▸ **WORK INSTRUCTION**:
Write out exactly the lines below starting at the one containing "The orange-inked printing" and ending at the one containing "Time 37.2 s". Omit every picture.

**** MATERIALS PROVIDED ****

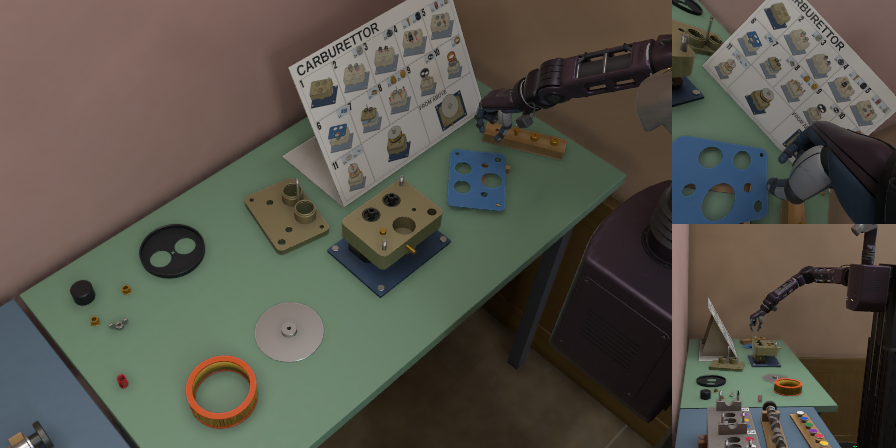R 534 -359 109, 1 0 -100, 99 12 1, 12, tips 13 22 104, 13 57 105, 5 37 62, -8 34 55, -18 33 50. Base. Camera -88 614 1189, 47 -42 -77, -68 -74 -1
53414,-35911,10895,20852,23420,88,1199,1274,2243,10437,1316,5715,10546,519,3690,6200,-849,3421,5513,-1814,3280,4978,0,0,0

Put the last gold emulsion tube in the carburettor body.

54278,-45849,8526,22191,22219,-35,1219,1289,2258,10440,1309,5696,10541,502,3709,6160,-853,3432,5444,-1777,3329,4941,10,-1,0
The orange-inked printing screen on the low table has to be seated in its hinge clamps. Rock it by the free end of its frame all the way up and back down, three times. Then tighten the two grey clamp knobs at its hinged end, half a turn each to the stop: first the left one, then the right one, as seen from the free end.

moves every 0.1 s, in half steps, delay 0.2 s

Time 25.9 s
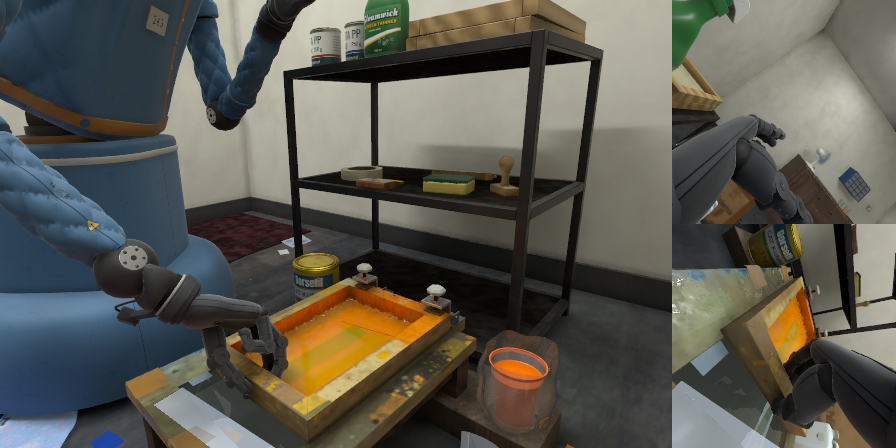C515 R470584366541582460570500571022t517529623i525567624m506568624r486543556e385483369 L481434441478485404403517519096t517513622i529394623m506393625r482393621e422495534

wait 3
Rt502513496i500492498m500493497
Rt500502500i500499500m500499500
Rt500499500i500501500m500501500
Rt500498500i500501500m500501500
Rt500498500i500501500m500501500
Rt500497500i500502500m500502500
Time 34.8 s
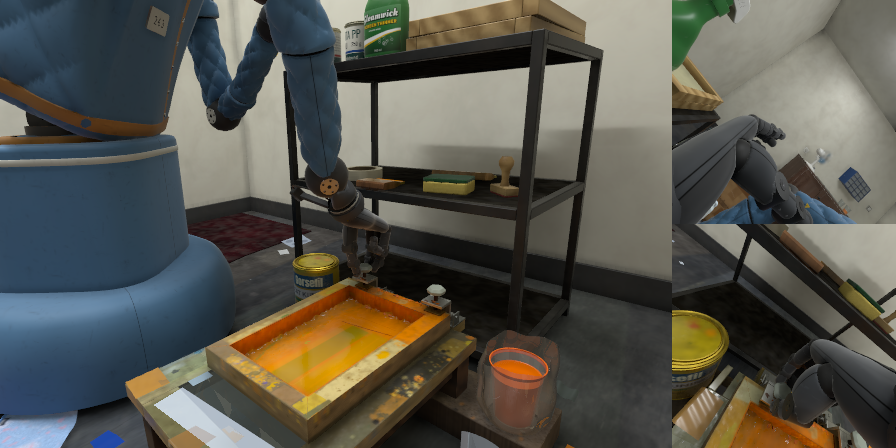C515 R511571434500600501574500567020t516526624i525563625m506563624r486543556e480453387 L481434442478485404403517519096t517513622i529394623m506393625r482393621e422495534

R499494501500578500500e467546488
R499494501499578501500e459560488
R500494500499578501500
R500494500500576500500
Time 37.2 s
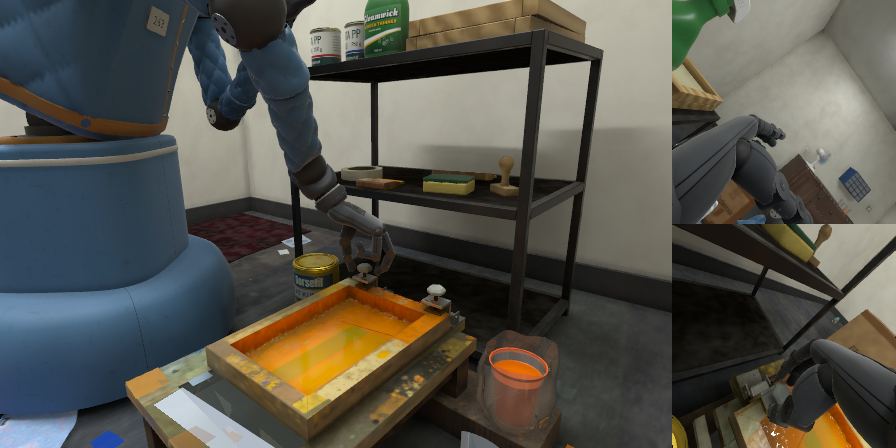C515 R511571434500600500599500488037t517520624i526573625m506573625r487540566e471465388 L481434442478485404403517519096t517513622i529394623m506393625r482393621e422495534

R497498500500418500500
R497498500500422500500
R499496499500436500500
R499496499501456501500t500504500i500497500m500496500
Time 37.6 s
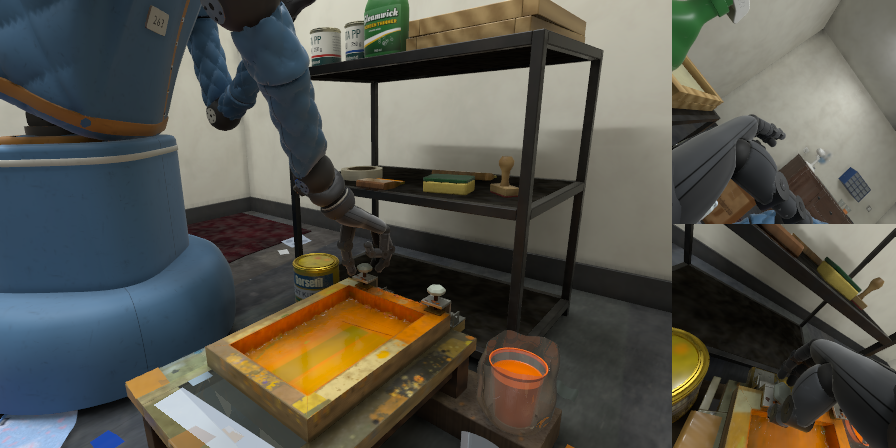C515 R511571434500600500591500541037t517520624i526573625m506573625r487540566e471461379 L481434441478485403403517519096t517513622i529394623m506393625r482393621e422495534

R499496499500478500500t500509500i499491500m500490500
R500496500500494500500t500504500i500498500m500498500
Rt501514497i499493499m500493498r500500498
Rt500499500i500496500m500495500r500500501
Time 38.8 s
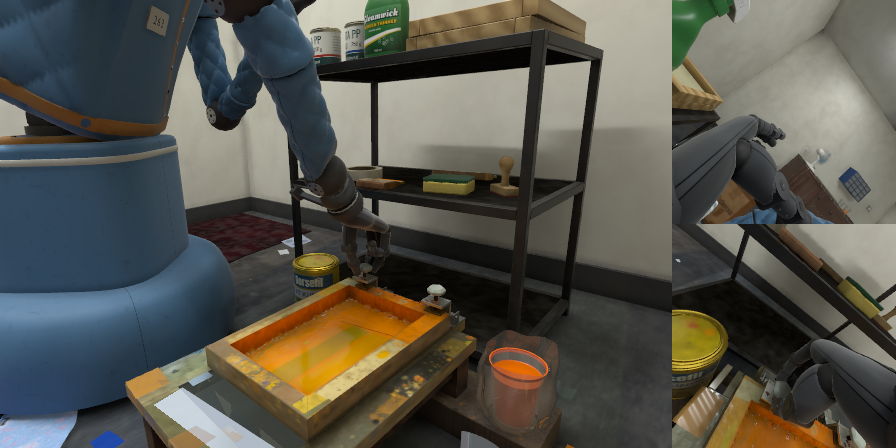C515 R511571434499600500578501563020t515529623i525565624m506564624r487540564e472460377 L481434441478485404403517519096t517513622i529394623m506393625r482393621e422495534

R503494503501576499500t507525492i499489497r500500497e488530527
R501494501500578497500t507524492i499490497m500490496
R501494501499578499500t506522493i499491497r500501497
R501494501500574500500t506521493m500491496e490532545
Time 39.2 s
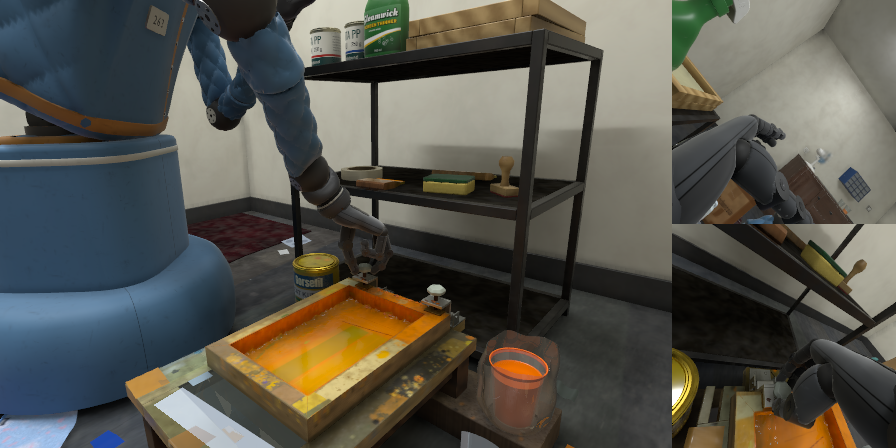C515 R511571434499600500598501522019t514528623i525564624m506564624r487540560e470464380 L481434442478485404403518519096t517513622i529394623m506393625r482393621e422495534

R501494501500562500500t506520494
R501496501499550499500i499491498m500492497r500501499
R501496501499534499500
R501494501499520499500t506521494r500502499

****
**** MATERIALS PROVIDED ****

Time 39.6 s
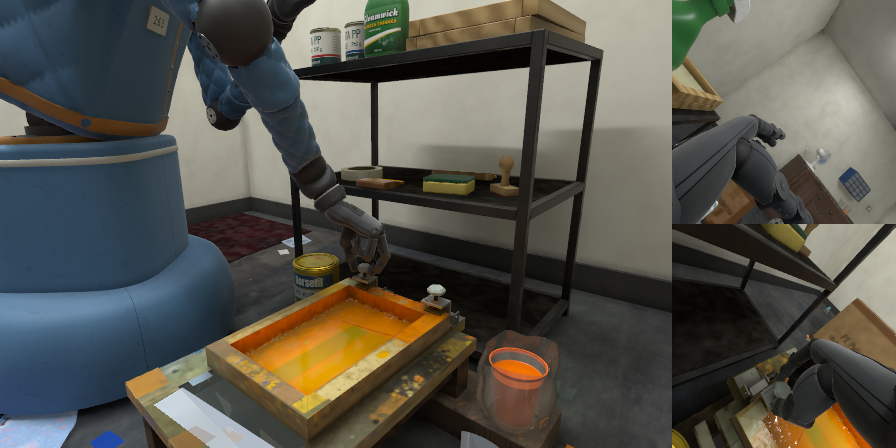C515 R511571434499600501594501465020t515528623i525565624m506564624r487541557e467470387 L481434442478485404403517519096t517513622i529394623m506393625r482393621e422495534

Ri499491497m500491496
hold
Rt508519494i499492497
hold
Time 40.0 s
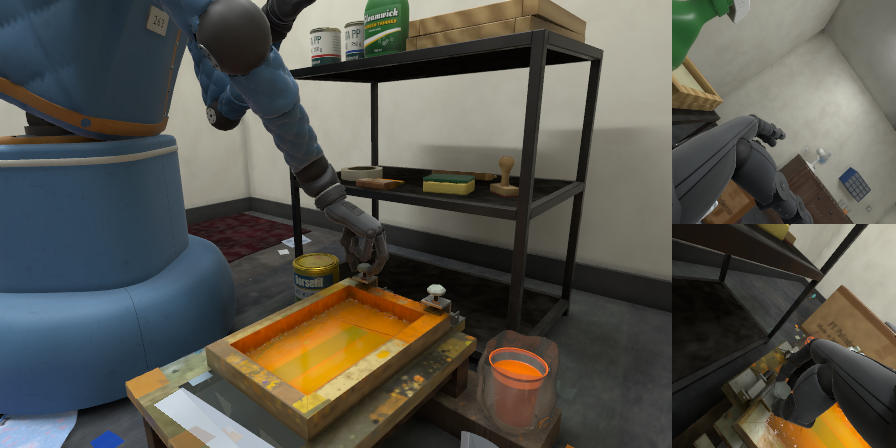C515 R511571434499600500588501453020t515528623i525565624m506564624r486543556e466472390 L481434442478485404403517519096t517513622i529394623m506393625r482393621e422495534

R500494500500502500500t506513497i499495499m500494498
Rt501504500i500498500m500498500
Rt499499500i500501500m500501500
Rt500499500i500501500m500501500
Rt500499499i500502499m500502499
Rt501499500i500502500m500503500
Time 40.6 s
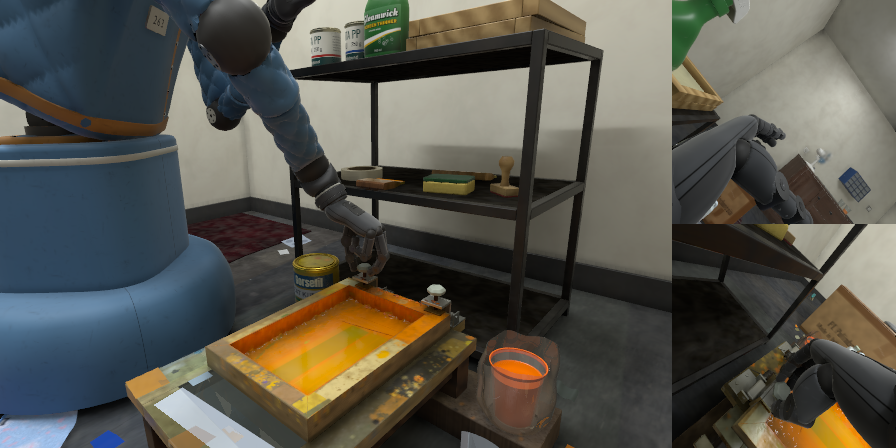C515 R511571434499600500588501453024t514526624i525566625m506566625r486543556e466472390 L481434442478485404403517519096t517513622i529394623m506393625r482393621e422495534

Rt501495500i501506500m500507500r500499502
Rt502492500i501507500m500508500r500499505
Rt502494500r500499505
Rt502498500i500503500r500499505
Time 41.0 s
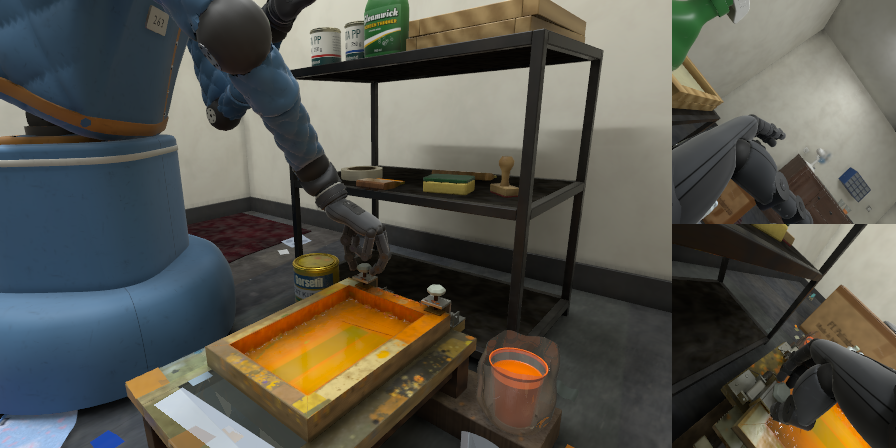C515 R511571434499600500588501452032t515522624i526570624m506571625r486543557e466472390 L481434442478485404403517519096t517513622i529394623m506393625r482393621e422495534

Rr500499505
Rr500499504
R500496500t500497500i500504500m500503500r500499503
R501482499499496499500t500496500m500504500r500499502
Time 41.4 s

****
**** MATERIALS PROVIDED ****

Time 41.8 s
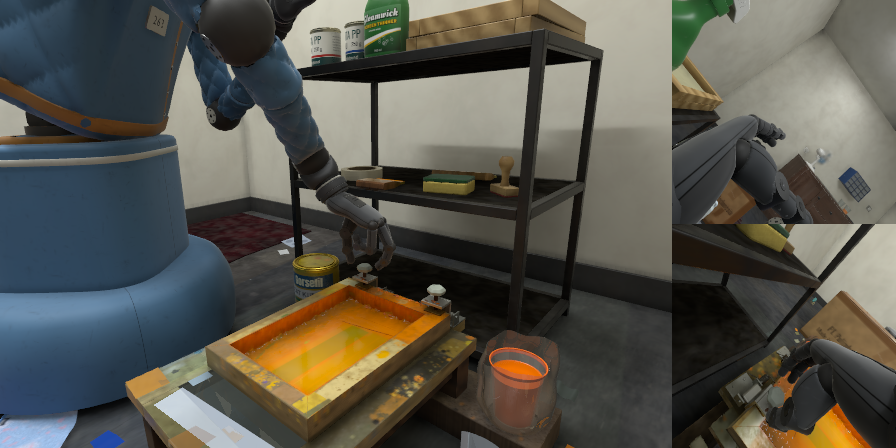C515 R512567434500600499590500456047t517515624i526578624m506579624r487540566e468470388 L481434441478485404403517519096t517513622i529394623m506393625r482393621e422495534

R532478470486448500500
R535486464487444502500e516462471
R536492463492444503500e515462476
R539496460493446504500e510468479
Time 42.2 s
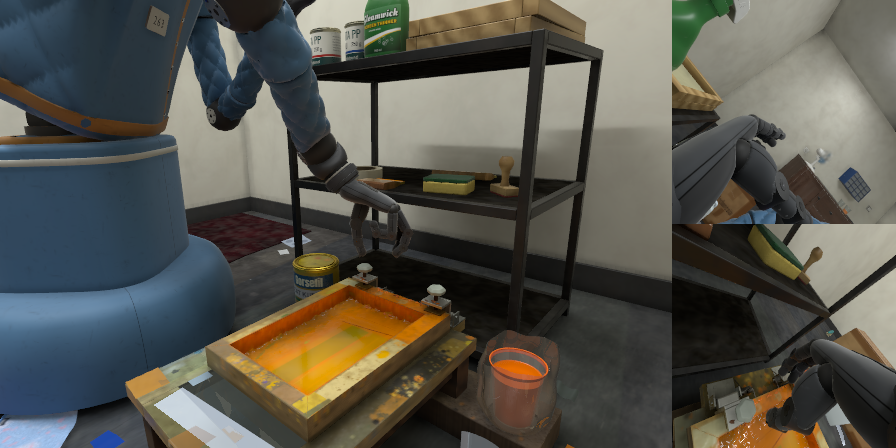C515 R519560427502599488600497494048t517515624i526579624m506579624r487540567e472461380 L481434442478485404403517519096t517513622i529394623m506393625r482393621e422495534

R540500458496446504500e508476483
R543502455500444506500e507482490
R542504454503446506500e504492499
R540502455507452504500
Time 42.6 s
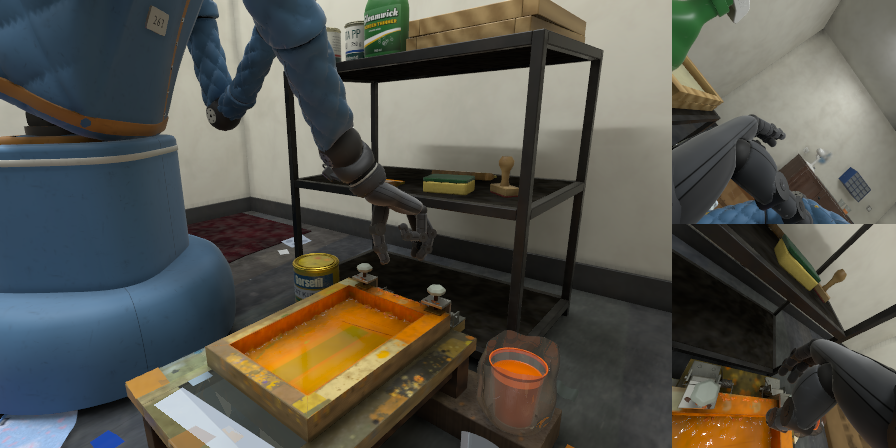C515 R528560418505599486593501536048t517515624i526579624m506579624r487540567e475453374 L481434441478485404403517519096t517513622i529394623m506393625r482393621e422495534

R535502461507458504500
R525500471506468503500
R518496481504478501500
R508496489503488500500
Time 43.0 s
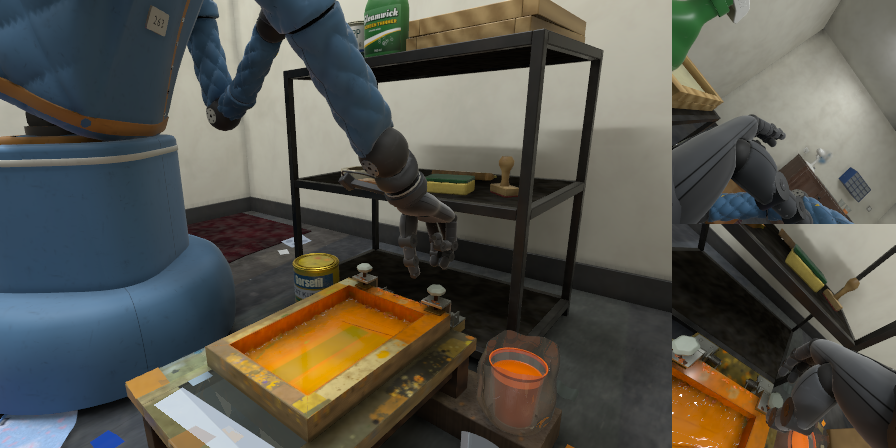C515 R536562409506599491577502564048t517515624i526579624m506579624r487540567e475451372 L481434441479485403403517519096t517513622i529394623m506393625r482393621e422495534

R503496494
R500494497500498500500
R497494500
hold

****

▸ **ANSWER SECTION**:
The orange-inked printing screen on the low table has to be seated in its hinge clamps. Rock it by the free end of its frame all the way up and back down, three times. Then tighten the two grey clamp knobs at its hinged end, half a turn each to the stop: first the left one, then the right one, as seen from the free end.

moves every 0.1 s, in half steps, delay 0.2 s

Time 25.9 s
C515 R470584366541582460570500571022t517529623i525567624m506568624r486543556e385483369 L481434441478485404403517519096t517513622i529394623m506393625r482393621e422495534

wait 3
Rt502513496i500492498m500493497
Rt500502500i500499500m500499500
Rt500499500i500501500m500501500
Rt500498500i500501500m500501500
Rt500498500i500501500m500501500
Rt500497500i500502500m500502500
Time 34.8 s
C515 R511571434500600501574500567020t516526624i525563625m506563624r486543556e480453387 L481434442478485404403517519096t517513622i529394623m506393625r482393621e422495534

R499494501500578500500e467546488
R499494501499578501500e459560488
R500494500499578501500
R500494500500576500500
Time 37.2 s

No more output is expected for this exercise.